A medicament or treatment of the invention may comprise a unit dosage of at least one compound of the invention to provide therapeutic effects. A “unit dosage” or “dosage unit” refers to a unitary i.e. a single dose, which is capable of being administered to a patient, and which may be readily handled and packed, remaining as a physically and chemically stable unit dose comprising either the active agents as such or a mixture with one or more solid or liquid pharmaceutical excipients, carriers, or vehicles.
A scyllo-inositol compound can be provided once daily, twice daily, in a single dosage unit or multiple dosage units (i.e., tablets or capsules) having any of about 50 to about 10000 mg, about 50 to about 2000 mg, about 50 to about 1000 mg, about 50 to about 700 mg, about 50 to about 500 mg, about 75 to 600 mg, about 70 to about 7000 mg, about 70 to about 6000 mg, about 70 to about 5500 mg, about 70 to about 5000 mg, about 70 to about 4500 mg, about 70 to about 4000 mg, about 70 to about 3500 mg, about 70 to about 3000 mg, about 75 to 600 mg, about 100 to about 1500 mg, about 150 to about 2500 mg, about 150 to about 2000 mg, about 200 to about 2500 mg, about 200 to about 2000 mg, about 200 to about 1500 mg, about 700 to about 1200 mg, or about 1000 mg, in particular about 200 to 2000 mg, more particularly about 500 to 1200 mg, about 700 to 1000 mg, or about 500 to 1000 mg, most particularly about 500 mg or 1000 mg.

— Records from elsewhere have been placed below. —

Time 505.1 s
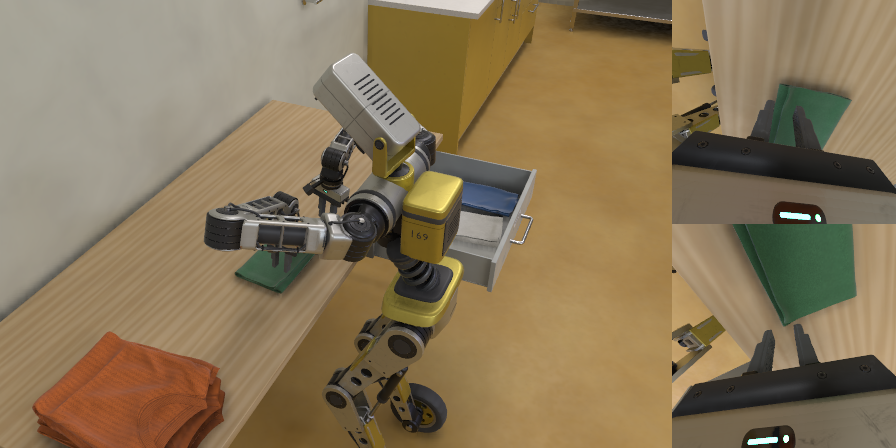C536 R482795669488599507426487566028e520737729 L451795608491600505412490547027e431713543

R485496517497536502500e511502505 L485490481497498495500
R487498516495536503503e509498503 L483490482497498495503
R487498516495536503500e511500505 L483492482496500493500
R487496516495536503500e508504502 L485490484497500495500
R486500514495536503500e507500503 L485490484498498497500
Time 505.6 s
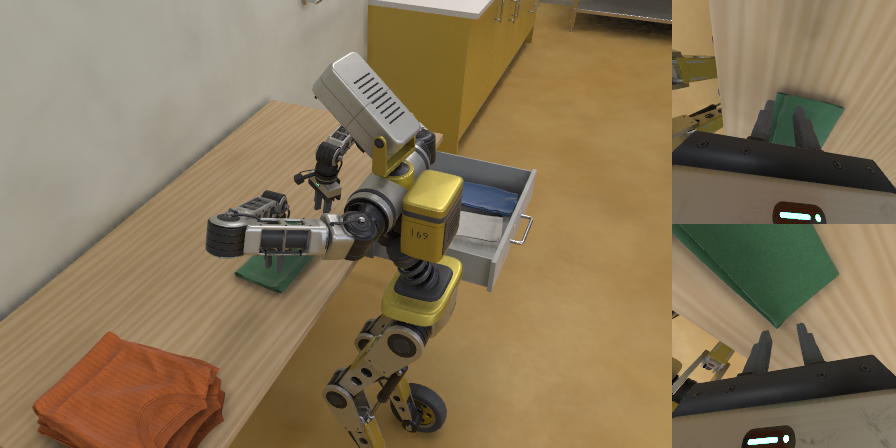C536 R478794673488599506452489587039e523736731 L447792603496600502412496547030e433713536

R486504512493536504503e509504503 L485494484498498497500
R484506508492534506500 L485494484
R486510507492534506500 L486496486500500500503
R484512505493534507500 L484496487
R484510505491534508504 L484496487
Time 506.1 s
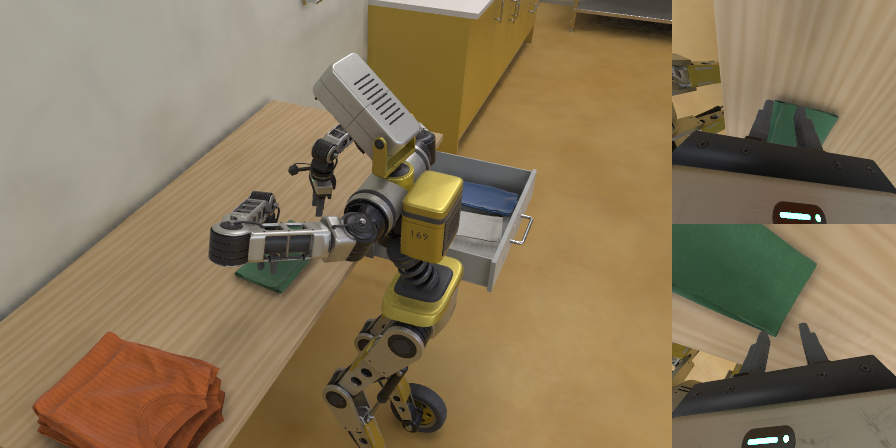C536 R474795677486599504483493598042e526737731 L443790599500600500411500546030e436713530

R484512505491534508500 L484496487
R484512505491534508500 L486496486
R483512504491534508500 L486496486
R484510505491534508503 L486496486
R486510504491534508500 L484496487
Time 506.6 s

In aspects of the invention, dosages which can be used for systemic administration include, without limitation, an effective amount within the dosage range of about 0.1 μg/kg to about 300 mg/kg, or within about 1.0 μg/kg to about 40 mg/kg body weight, or within about 10 μg/kg to about 20 mg/kg body weight, or within about 0.1 mg/kg to about 20 mg/kg body weight, or within about 1 mg/kg to about 20 mg/kg body weight, or within about 0.1 mg/kg to about 10 mg/kg body weight, or within about 1 mg/kg to about 10 mg/kg body weight, or within about 0.1 μg/kg to about 10 mg/kg body weight.

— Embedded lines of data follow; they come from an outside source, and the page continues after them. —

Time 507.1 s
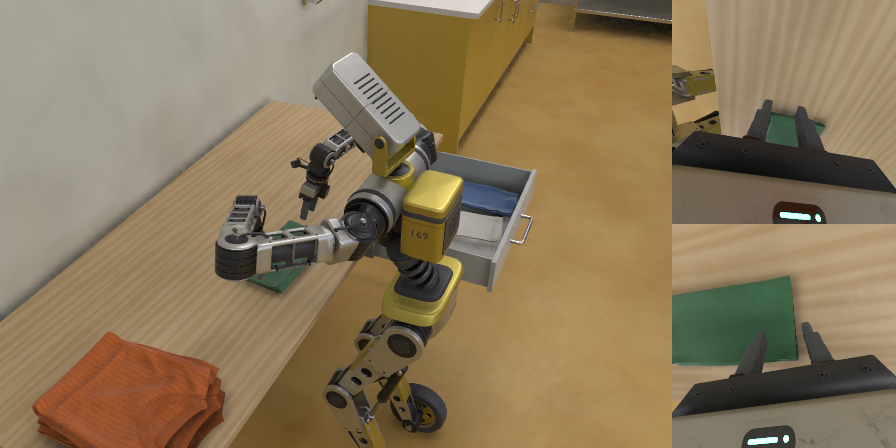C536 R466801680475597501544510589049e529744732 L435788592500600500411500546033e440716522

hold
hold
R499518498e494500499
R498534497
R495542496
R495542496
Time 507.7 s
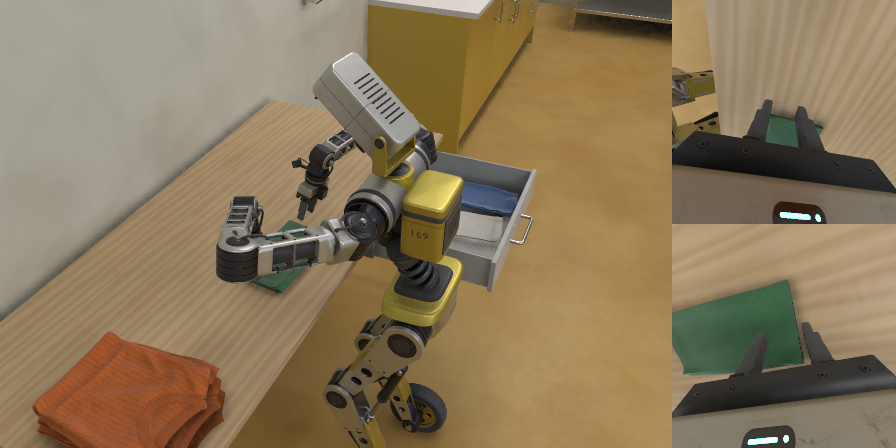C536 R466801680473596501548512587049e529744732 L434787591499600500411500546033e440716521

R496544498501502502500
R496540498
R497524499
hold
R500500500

In aspects of the invention, dosages which can be used for systemic administration when based on body surface area (expressed in square meters, or m2) include, but are not limited to, an effective amount within the dosage range of about 0.1 μg/m2 to about 300 mg/m2 body surface area, or within about 10 μg/m2 to about 300 mg/m2 body surface area, or within about 100 μg/m2 to about 300 mg/m2 body surface area, or within about 1 mg/m2 to about 300 mg/m2 body surface area, or within about 10 mg/m2 to about 300 mg/m2 body surface area, or within about 10 mg/m2 to about 200 mg/m2 body surface area, or within about 10 mg/m2 to about 120 mg/m2 body surface area, or within about 40 mg/m2 to about 120 mg/m2 body surface area, or within about 60 mg/m2 to about 100 mg/m2 body surface area.

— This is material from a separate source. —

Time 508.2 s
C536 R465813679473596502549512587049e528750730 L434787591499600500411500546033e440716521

In other aspects of the invention for intraocular and intravitreous administration or injection, examples of dosages which can be used include, without limitation, about any of 0.1 μg to 10 mg, 1 μg to 10 mg, 0.1 μg, 1 μg, 5 μg, 10 μg, 15 μg, 20 μg, 25 μg, 30 μg, 50 μg, 75 μg, 100 μg, 200 μg, 300 μg, 400 μg, 500 μg, 600 μg, 700 μg, 800 μg, 900 μg, 1 mg, 2 mg, 3 mg, 4 mg, 5 mg or 10 mg per eye. For periocular administration or injection, examples of dosages which may be used include, without limitation, about any of 0.1 μg to 50 mg, 1 μg to 20 mg, 5 μg to 10 mg, 25 μg to 50 mg, 0.1 μg, 0.5 μg, 1 μg, 5 μg, 10 μg, 15 μg, 25 μg, 50 μg, 100 μg, 150 μg, 200 μg, 250 μg, 300 μg, 350 μg, 400 μg, 500 μg, 600 μg, 700 μg, 750 μg, 800 μg, 900 μg, 1 mg, 1.5 mg, 2 mg, 2.5 mg, 3 mg, 3.5 mg, 4 mg, 4.5 mg, 5 mg, 6 mg, 7 mg, 8 mg, 9 mg, 10 mg, 12.5 mg, 15 mg, 20 mg, 25 mg, 30 mg, 40 mg, or 50 mg per eye.
A subject may be treated with a scyllo-inositol compound or medicament thereof on substantially any desired schedule. A scyllo-inositol compound or medicament of the invention may be administered one or more times per day, in particular 1 or 2 times per day, once per week, once a month or continuously. However, a subject may be treated less frequently, such as every other day or once a week, monthly or more frequently. A scyllo-inositol compound or medicament may be administered to a subject for about or at least about 1 week, 2 weeks to 4 weeks, 2 weeks to 6 weeks, 2 weeks to 8 weeks, 2 weeks to 10 weeks, 2 weeks to 12 weeks, 2 weeks to 14 weeks, 2 weeks to 16 weeks, 2 weeks to 6 months, 2 weeks to 12 months, 2 weeks to 18 months, 2 weeks to 24 months, or for more than 24 months, periodically or continuously.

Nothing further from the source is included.